Home-buying and selling in England and Wales could be "faster and less stressful" under plans to simplify sales and tackle gazumping.
Communities Secretary Sajid Javid launched an eight-week review, saying he wanted to "hear from the industry" on how to streamline home-buying.
Ways of locking in deals and stopping sellers accepting higher offers at the last minute will be considered.
But Labour said the plans were "feeble" and "smack of political diversion".
"This is a government out of touch and out of ideas," said Shadow housing secretary John Healey. "After seven years of failure, ministers still have no plan to fix the housing crisis."
The current 'call for evidence' follows proposals announced this month to look at new ways to protect leaseholders and tenants from "rogue agents" - both part of a drive by Mr Javid to modernise and improve the housing market.
Although a million homes are bought and sold in England every year, a quarter of sales fall through, wasting hundreds of millions of pounds.
Gazumping - when a seller accepts a higher offer from a new buyer, having previously accepted a lower offer - is among the most contentious of house-buying practices.
Ministers will look at schemes such as "lock-in agreements" as a means of building confidence in the housing chain, which often collapse leaving those involved disappointed and out of pocket.
The review will also look at ways of speeding up the process of home-buying, and will consider how to advise home buyers and sellers so they are sale-ready.
Mr Javid called on estate agents, mortgage lenders and solicitors to share their experiences of the housing market - in order to "help save people money and time so they can focus on what matters - finding their dream home".
He said: "Buying a home is one of life's largest investments, so if it goes wrong it can be costly.
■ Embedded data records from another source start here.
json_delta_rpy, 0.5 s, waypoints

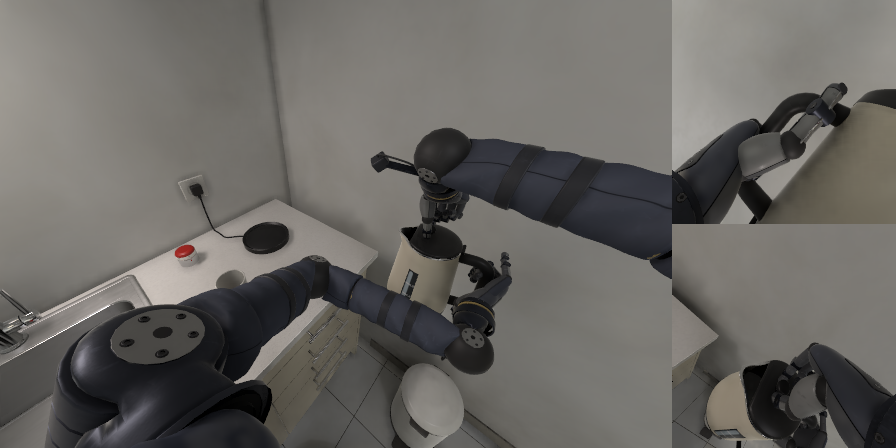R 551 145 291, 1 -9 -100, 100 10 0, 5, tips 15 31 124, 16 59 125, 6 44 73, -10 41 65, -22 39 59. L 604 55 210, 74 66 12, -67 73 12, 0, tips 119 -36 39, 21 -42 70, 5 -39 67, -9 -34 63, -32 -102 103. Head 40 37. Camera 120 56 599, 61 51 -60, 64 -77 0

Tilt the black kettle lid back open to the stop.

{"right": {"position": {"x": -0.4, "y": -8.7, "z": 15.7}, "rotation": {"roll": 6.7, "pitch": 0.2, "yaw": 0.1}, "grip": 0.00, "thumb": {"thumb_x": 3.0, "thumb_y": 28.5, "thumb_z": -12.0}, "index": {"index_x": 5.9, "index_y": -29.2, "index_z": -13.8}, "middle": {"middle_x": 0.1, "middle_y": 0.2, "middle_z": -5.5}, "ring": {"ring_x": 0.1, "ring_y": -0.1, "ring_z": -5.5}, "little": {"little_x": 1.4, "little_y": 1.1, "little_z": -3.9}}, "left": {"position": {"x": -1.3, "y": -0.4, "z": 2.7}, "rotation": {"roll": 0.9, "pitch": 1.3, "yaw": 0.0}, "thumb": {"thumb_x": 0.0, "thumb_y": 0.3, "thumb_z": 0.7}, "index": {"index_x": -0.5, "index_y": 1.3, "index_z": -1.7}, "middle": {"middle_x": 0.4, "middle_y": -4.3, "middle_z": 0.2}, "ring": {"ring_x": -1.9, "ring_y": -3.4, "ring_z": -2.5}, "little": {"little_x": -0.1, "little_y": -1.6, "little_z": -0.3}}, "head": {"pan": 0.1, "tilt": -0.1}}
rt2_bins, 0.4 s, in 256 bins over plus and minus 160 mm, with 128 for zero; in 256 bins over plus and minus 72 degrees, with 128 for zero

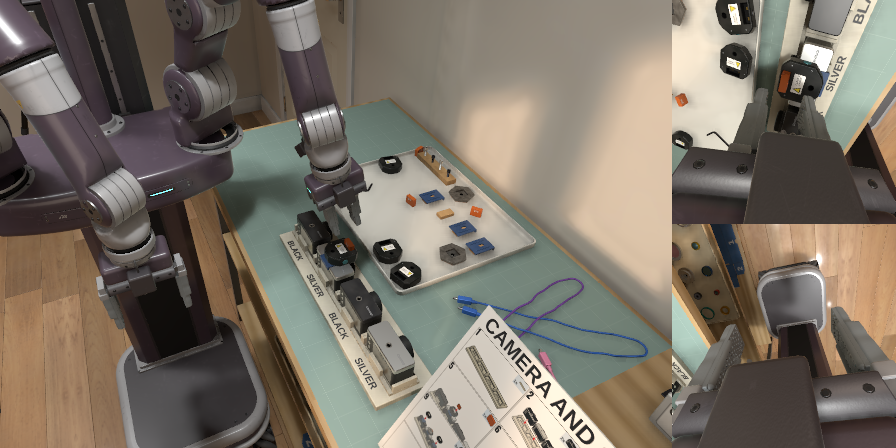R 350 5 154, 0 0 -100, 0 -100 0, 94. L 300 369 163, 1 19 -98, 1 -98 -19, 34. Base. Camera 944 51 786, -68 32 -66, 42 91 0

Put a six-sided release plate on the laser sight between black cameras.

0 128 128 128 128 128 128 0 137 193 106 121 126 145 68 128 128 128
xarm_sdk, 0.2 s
That's why we're determined to take action.
"We want to help everyone have a good quality home they can afford, and improving the process of buying and selling is part of delivering that. "
Alex Neill, of consumer magazine Which?, described the house-buying process as "outdated and flawed".
"Buying a home can be one of the most stressful experiences in life, with sales often taking too long or falling through, with some consumers losing substantial sums of money.
"The government must put consumers first, ensuring that estate agents deliver a better service for both home-buyers and sellers and that the conveyancing process is simplified."
Mark Hayward, of the National Association of Estate Agents Propertymark, agreed there was "scope to improve the process for home buying and selling".
But the estate agent Robert Red from Wright Marshall estate agents said stopping gazumping was difficult to avoid because it was a legal obligation to pass on an offer to a client.
"No matter how distasteful I might find it, I have to, by law, report [an increased offer] to my client, and my client will make the decision about that offer, and I have to carry out their instructions via the legal process," he told BBC Radio 5 Live.
In a government survey of more than 2,000 people who have bought or sold a home recently, nearly half (46%) of sellers had concerns about a buyer changing their mind after making an offer.
The survey found a quarter (24%) of sellers said they would use a different estate agent if they had to go through the process again, while almost a third (32%) of sellers and 28% of buyers were dissatisfied with the other party's solicitor.